2、湿度を取り入れ、放出する調整作用がる。
3、保温機能がある。
と言った特徴があります。このため登山家などに話を聞くと、日中汗をかき、夜は氷点下となる極限の登山条件で好まれるインナーはウール100%のインナーであると言います。これは他の繊維に比べて汗を吸ってもすぐ放出し、保温機能が高いためです。
さてオフスケール加工はこの表面のスケールを薬剤で溶かしてウールが水分を吸収しなくする加工ということです。これにより、洗濯時の縮み率が制限出来るのでウォッシャブルな製品として使用することが出来ます。
原価分析
37400円(税込み)の金額ですが自分の経験上、生地値 恐らく3500円/mts ほどで製品用尺2.5mts とすると生地代8750円+縫製代1800円/pc +付属代500円 にて原価で11000円くらいはかかっているではないかと思います。原価率は35-40%場合によっては50%のものもあるかもしれません。これにデザイン代、店舗、スタッフ維持費、広告費が載ってくるので、海外ブランドに比べて原価率は非常に高いと言えると思います。
コレクション特徴 現在販売アイテム毎解説 2、T-シャツ
24200円(tax in)
上質なエジプト綿のギザコットンをハイゲージで編み立てたシルクのような表地に中綿が入ったパーカーです。
https://auralee.jp/ap/item/i/A0AU0000J8KW
軽くボリュームがありながら上品な素材が特徴です。
中綿入りワイドシルエットTシャツ
こちらの特徴は
エジプト綿のギザコットン
ハイゲージ
中綿が入った
というところです
エジプト綿のギザコットン
エジプトの超長綿GIZAを使用しています。
エジプトナイル川西沿岸の一部でのみ栽培可能な品種であり非常に希少性の高い超長綿。軽く、しなやかで光沢感が強いことが特徴です。

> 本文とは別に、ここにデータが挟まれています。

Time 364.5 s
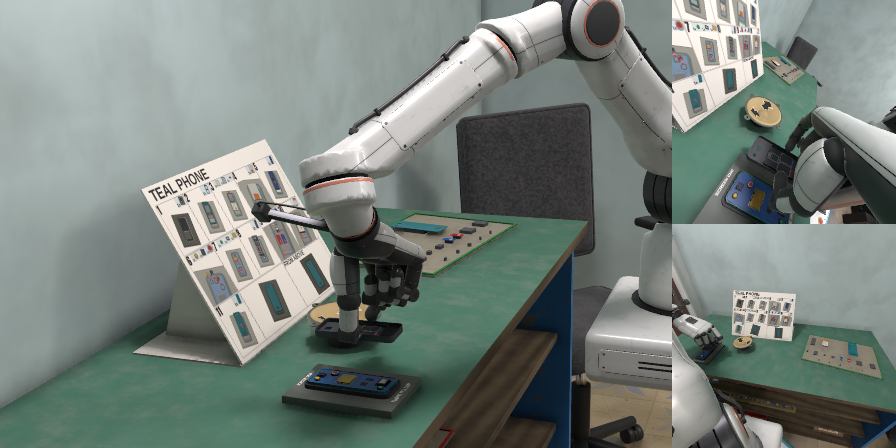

コットン品種&超長綿に関しては下記にまとめていますのでご参照ください。
ハイゲージ
編みの密度はゲージで表します。
1インチ(2.54cm)の中に何本針が入っているかで表します。
12本以上はハイゲージ 7-10本はミドルゲージ 1-5本はローゲージと呼ばれます。
中綿が入った
これはよくAURELEEがやる、T-シャツ地を2重に縫製したものに中に薄い中綿を入れて保温性を持たしているのだと思います。中綿がポリエステルなのか、綿の中綿なのか書いていませんが、重さを考えるとポリエステルなのかなと思います。
原価分析
24200円(TAX IN)の価格ですが、恐らく生地が30ゲージのGIZA100の天竺で通常用尺1.5mtsのところ2重なので3mtsかかるとして、生地値1200円×3mts=3600円+縫製代1200円/pc +付属代700円=5500円/pc くらいなのかなと思います。
原価率25-30% という感じかと思います。
コレクション特徴 現在販売アイテム毎解説 3、コート
96800円(tax in)
上質なエジプト綿のフィンクスコットンとキュプラを高密度に織り上げたシャンブレー素材です。
https://auralee.jp/ap/item/i/A0AU0000J8KK
高い断熱保温効果を発揮する素材を内側に使用しました。
こちらは
フィンクスコットン
キュプラ
シャンブレー素材
が特徴と思います。
フィンクスコットン
ギザと同じくエジプト超長綿のブランドです。肥沃なナイル地方の超長綿(繊維長が30mm以上)ですべて手摘みの高級コットンです。
キュプラ
コットンリンターと呼ばれる綿花のコットンを回収した後に残る「がく」の部分を回収し、そこから繊維を作る再生繊維です。特徴としてシルクを目指して開発した繊維ですので、光沢と発色性がよく、よくスーツの裏地などによく使われる素材です。吸湿性、透湿性、静電気が発生しにくいなどの特徴があります。
デメリットとしては摩擦に弱く、よく白化します。また雨など水に弱い繊維ですのでアウターに使用して雨に濡れるとその部分だけシミになるウォータースポットと呼ばれる現状が起こることがありますので注意が必要です。
シャンブレー素材
経糸と緯糸の色が違うことにより、玉虫色に見えたり、色が深く見える素材です。この生地に使用しているのはタテ:綿×ヨコ:キュプラだと思いますのでどちらの繊維も反応染料で染めていると思います。よってこの生地は先染めですでに染めた糸を織っていると推測できます。綿×ナイロンなどでしたら2浴染めという手法で、反応染料で綿を染めて、酸性染料でナイロンを後染めで染めるという手法でシャンブレーを作ることも可能です。
原価分析
96800円(TAX IN)の価格ですが、恐らく生地値1700円×3.5mts=5950円+縫製代2000円/pc +付属代500円=8450円/pc くらいなのかなと思います。
原価率10-15% という感じかと思います。
以上今回はAURELEE に関して、ブランドの成り立ちとコレクションの特徴を素材の特徴含めて解説致しました。皆様の商品選別のお役に立てればと思います。